According to their analysis, those in the second category had headache, loss of smell, cough, sore throat, hoarseness, fever, and loss of appetite, and those in the gastrointestinal symptoms cluster had a combination of headache, loss of smell, loss of appetite, diarrhea, sore throat, chest pain, but no cough.
Under the ‘severe level one with fatigue’ category, the scientists said patients reported loss of smell, cough, headache, fever, hoarseness, chest pain, and fatigue, and those with the level two of severity expressed these same symptoms with the addition of loss of appetite, sore throat, confusion, and muscle pain.

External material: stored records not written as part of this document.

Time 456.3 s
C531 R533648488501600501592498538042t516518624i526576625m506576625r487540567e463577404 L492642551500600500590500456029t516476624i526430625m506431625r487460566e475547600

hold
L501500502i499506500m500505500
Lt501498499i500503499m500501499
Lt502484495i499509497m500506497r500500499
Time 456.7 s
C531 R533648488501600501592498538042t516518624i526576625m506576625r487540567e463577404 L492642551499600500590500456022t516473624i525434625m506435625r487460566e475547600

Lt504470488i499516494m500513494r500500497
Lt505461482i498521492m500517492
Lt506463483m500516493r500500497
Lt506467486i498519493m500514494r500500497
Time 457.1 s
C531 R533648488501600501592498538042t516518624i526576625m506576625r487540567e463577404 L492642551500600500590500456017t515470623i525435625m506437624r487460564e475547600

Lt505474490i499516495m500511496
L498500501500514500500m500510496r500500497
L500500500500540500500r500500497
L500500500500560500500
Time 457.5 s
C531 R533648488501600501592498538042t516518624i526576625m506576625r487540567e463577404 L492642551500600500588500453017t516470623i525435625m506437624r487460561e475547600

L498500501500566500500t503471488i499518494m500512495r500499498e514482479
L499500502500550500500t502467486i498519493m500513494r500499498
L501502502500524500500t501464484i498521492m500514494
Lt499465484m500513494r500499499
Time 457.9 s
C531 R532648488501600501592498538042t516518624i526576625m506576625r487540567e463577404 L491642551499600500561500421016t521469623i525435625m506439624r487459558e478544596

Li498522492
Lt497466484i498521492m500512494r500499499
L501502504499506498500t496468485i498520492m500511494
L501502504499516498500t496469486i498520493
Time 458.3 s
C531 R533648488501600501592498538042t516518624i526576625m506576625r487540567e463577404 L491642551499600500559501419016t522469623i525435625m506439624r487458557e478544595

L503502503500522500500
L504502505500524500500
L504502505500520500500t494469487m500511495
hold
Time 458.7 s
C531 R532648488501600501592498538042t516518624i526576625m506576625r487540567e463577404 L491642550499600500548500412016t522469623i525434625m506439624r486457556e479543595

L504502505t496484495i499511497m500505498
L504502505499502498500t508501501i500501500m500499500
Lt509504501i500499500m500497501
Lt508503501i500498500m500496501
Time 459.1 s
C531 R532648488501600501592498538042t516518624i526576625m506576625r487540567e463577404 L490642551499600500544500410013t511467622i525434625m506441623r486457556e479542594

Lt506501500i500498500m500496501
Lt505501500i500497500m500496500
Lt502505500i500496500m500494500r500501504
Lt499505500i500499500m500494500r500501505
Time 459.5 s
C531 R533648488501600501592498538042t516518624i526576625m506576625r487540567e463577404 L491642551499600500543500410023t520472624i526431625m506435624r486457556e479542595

In the most severe category, the study noted that patients experienced headache, loss of smell, loss of appetite, cough, fever, hoarseness, sore throat, chest pain, fatigue, confusion, muscle pain, shortness of breath, diarrhea, and abdominal pain.
According to the research, all people reporting symptoms experienced headache and loss of smell, with varying combinations of additional symptoms at various times.
It said some of the manifestations, such as confusion, abdominal pain and shortness of breath, are not widely known as Covid-19 symptoms, yet are hallmarks of the most severe forms of the disease.
The scientists also analysed if people experiencing particular symptom clusters were more likely to require breathing support in the form of ventilation or additional oxygen.
They discovered that only 1.5 per cent of people with cluster one, 4.4 per cent of those with cluster two and 3.3 per cent in cluster 3 required breathing support.
For clusters four, five, and six, the researchers said these figures were 8.6, 9.9, and 19.8 per cent respectively.
Nearly half of the patients in cluster six, according to the study, ended up in hospital, compared with just 16 per cent of those in cluster one.
People with cluster four, five or six symptoms tended to be older and frailer, and were more likely to be overweight, the scientists said, adding that these patients had pre-existing conditions such as diabetes or lung disease than those in the other types.
“If you can predict who these people are at day five, you have time to give them support and early interventions such as monitoring blood oxygen and sugar levels, and ensuring they are properly hydrated — simple care that could be given at home, preventing hospitalisations and saving lives,” Steves said.
Carole Sudre from King’s College London, one of the lead scientists part of the study, said the research illustrates the importance of monitoring symptoms over time to make predictions about individual risk and outcomes more sophisticated and accurate.
“This approach is helping us to understand the unfolding story of this disease in each patient so they can get the best care,” Sudre said.
“Being able to gather big datasets through the app and apply machine learning to them is having a profound impact on our understanding of the extent and impact of Covid-19, and human health more widely,” added Sebastien Ourselin, a senior author of the study from King’s College London.